Small Basic > Getting Started Guide > Chapter 7: Fun with Shapes




We’re going to have some fun in this chapter with whatever we’ve learned so far. This chapter contains samples that show some interesting ways of combining all that you’ve learned so far to create some cool looking programs.

Rectangalore

Here we draw multiple rectangles in a loop, with increasing size.

GraphicsWindow.BackgroundColor = "Black"
GraphicsWindow.PenColor = "LightBlue"
GraphicsWindow.Width = 200
GraphicsWindow.Height = 200
 
For i = 1 To 100 Step 5
  GraphicsWindow.DrawRectangle(100 - i, 100 - i, i * 2, i * 2)
EndFor 

Figure 7.1 - Rectangalore
Figure 7.1 - Rectangalore

Circtacular

A variant of the previous program draws circles instead of squares.

GraphicsWindow.BackgroundColor = "Black"
GraphicsWindow.PenColor = "LightGreen"
GraphicsWindow.Width = 200
GraphicsWindow.Height = 200
 
For i = 1 To 100 Step 5
  GraphicsWindow.DrawEllipse(100 - i, 100 - i, i * 2, i * 2)
EndFor

 

Figure 7.2 - Circtacular
Figure 7.2 - Circtacular

Randomize

This program uses the operation GraphicsWindow.GetRandomColor to set random colors for the brush and then uses Math.GetRandomNumber to set the x and y co-ordinates for the circles.
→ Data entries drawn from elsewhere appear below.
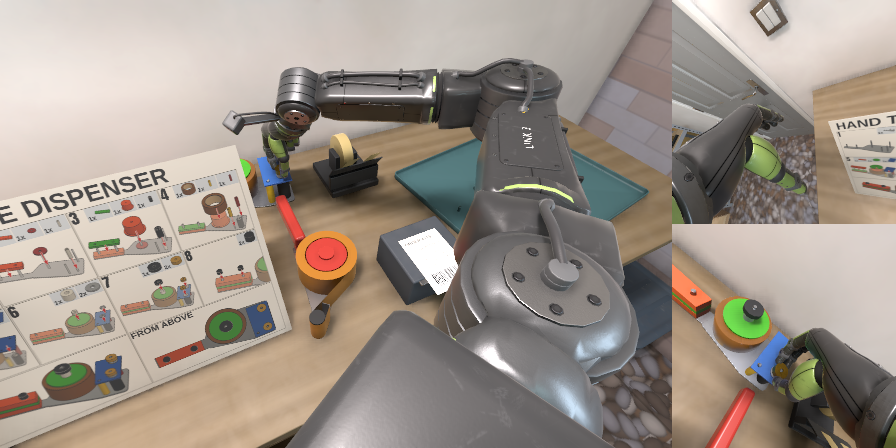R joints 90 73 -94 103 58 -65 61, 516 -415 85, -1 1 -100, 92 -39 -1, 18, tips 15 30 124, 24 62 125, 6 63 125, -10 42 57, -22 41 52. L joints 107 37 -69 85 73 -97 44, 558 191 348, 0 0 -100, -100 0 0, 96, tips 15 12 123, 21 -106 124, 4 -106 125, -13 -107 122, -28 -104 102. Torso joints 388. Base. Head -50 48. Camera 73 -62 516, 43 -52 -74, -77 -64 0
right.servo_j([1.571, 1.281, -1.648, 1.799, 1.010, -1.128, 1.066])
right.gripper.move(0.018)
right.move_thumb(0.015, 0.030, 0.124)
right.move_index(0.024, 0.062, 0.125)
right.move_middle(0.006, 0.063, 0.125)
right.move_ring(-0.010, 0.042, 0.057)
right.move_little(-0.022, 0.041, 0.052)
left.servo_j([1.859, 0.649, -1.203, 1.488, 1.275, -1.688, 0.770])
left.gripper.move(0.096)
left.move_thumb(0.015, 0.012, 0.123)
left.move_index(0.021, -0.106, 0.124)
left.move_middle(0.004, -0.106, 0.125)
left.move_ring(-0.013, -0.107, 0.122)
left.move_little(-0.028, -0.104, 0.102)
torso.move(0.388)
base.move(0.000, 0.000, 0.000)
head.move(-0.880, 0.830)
These two operations can be combined in interesting ways to create interesting programs that give different results each time they are run.

GraphicsWindow.BackgroundColor = "Black"
For i = 1 To 1000
  GraphicsWindow.BrushColor = GraphicsWindow.GetRandomColor()
  x = Math.GetRandomNumber(640)
  y = Math.GetRandomNumber(480)
  GraphicsWindow.FillEllipse(x, y, 10, 10)
EndFor

 

Figure 7.3 - Randomize
Figure 7.3 - Randomize

Fractals

The following program draws a simple triangle fractal using random numbers. A fractal is a geometric shape that can be subdivided into parts, each of which resembles the parent shape accurately. In this case, the program draws hundreds of triangles each of which resembles its parent triangle. And since the program runs for a few seconds, you can actually see the triangles forming slowly from mere dots. The logic itself is somewhat hard to describe and I’ll leave it as an exercise for you to explore.

GraphicsWindow.BackgroundColor = "Black"
x = 100
y = 100
 
For i = 1 To 100000
  r = Math.GetRandomNumber(3)
  ux = 150
  uy = 30
  If (r = 1) then
    ux = 30
    uy = 1000
  EndIf
   
  If (r = 2) Then
    ux = 1000
    uy = 1000
  EndIf
   
  x = (x + ux) / 2
  y = (y + uy) / 2
   
  GraphicsWindow.SetPixel(x, y, "LightGreen")
EndFor

 

Figure 7.4 - Triangle Fractal
Figure 7.4 - Triangle Fractal

If you want to really see the dots slowly forming the fractal, you can introduce a delay in the loop by using the Program.Delay operation. This operation takes in a number that specifies in milliseconds, how long to delay. Here’s the modified program, with the modified line in bold.

GraphicsWindow.BackgroundColor = "Black"
x = 100
y = 100
 
For i = 1 To 100000
  r = Math.GetRandomNumber(3)
  ux = 150
  uy = 30
  If (r = 1) then
    ux = 30
    uy = 1000
  EndIf
   
  If (r = 2) Then
    ux = 1000
    uy = 1000
  EndIf
   
  x = (x + ux) / 2
  y = (y + uy) / 2
   
  GraphicsWindow.SetPixel(x, y, "LightGreen")
  Program.Delay(2)
EndFor

Increasing the delay will make the program slower. Experiment with the numbers to see what’s best for your taste.

Another modification you can make to this program is to replace the following line:

GraphicsWindow.SetPixel(x, y, "LightGreen")
 
with
 
color = GraphicsWindow.GetRandomColor()
GraphicsWindow.SetPixel(x, y, color)

This change will make the program draw the pixels of the triangle using random colors.